Zakharchenko went on to reveal that the Russian servicemen currently fighting in their ranks are active, “as they came to us to struggle for our freedom instead of their vacations.”
On Tuesday, Ukraine’s Security Service said it had detained 10 Russian soldiers in Ukraine.
Russian state media cited a source in the Russian Defense Ministry as saying the soldiers had been patrolling the border and “most likely crossed by accident” at an unmarked point.
The NDSC said Thursday that Ukraine’s Security Service detained another Russian serviceman who testified that his unit was supplying heavy military equipment to militants.
Ukrainian volunteers retreat from Mariupol area
Pro-Kiev forces apparently already have engaged with rebel forces between Novoazovsk and Mariupol, the Sea of Azov port city 35 kilometers to the west that the country’s security council said was being fortified.
A CNN crew north of Mariupol saw a ragged convoy of about 25 vehicles, some with their windows smashed out, belonging to pro-Kiev volunteer fighters heading away from the city Thursday afternoon.
The volunteers, including two from the country of Georgia, said they’d been involved in fighting in the Mariupol area but didn’t provide details.
Earlier Thursday and further north, the CNN crew was near Donetsk city, which Ukrainian forces have been trying to wrest from rebels for weeks. Heavy Ukrainian artillery fire targeted areas near Donetsk’s southern suburbs amid a heavy downpour of rain.

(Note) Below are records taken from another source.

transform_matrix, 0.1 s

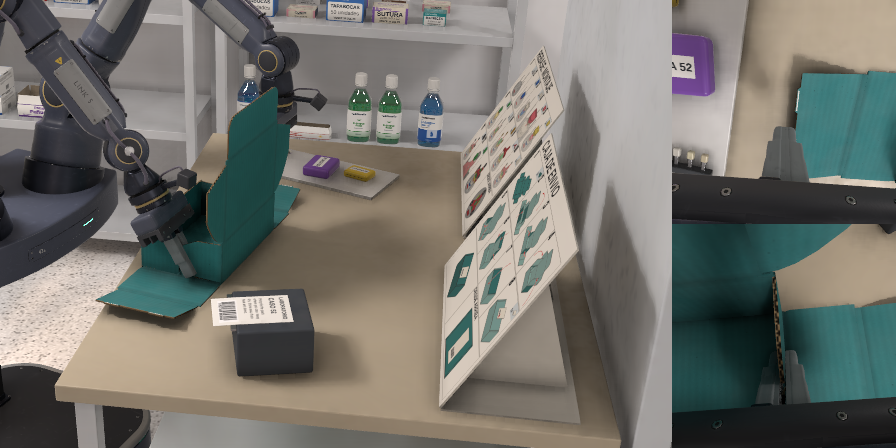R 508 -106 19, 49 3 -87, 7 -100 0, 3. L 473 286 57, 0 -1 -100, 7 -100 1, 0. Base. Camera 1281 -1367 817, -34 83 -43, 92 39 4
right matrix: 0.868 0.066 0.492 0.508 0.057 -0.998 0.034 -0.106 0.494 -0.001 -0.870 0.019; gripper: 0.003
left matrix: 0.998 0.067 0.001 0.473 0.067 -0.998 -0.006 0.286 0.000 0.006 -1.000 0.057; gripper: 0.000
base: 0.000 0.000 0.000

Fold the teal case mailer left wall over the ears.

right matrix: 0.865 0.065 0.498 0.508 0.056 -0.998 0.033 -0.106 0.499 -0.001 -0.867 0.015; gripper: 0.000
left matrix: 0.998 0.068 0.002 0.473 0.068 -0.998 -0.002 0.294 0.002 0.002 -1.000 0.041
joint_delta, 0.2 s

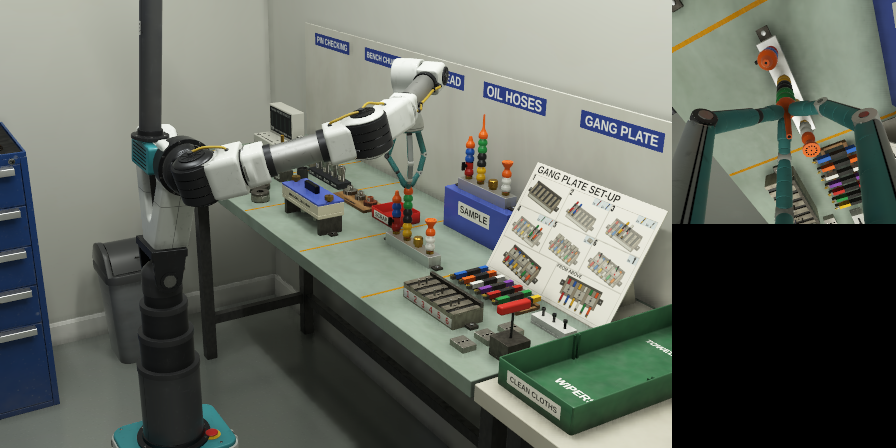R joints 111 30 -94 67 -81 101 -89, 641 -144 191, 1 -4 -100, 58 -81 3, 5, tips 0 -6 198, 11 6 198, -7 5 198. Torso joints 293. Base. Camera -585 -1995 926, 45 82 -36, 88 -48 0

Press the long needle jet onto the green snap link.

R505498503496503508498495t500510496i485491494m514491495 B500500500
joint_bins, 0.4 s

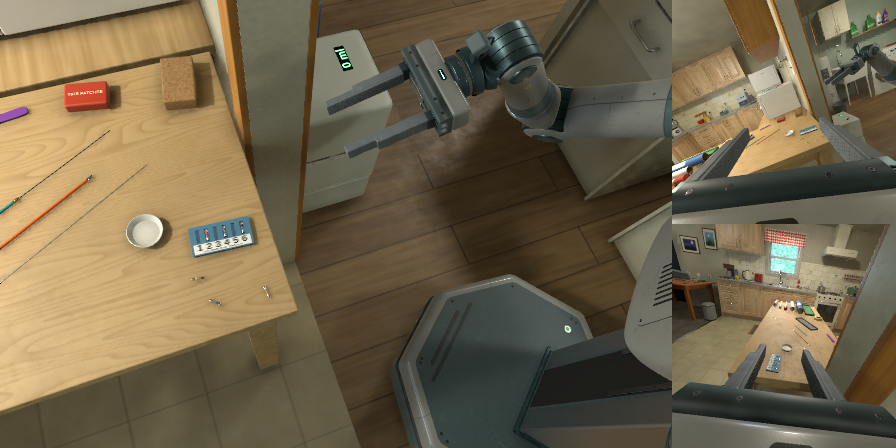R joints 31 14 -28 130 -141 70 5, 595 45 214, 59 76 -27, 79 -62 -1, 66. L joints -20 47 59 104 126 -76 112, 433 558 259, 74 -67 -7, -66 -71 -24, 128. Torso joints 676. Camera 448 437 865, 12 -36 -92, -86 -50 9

The main highway 15 kilometers south of Donetsk was deserted. With return fire coming from Donetsk, villagers in the area said they’d been taking shelter indoors or underground, coming out only for an hour or two a day to get supplies.
The city of Luhansk, a rebel stronghold, has also been at the center of fighting for days, prompting a humanitarian crisis. The NDSC said it remained without water, power or phone connections Thursday.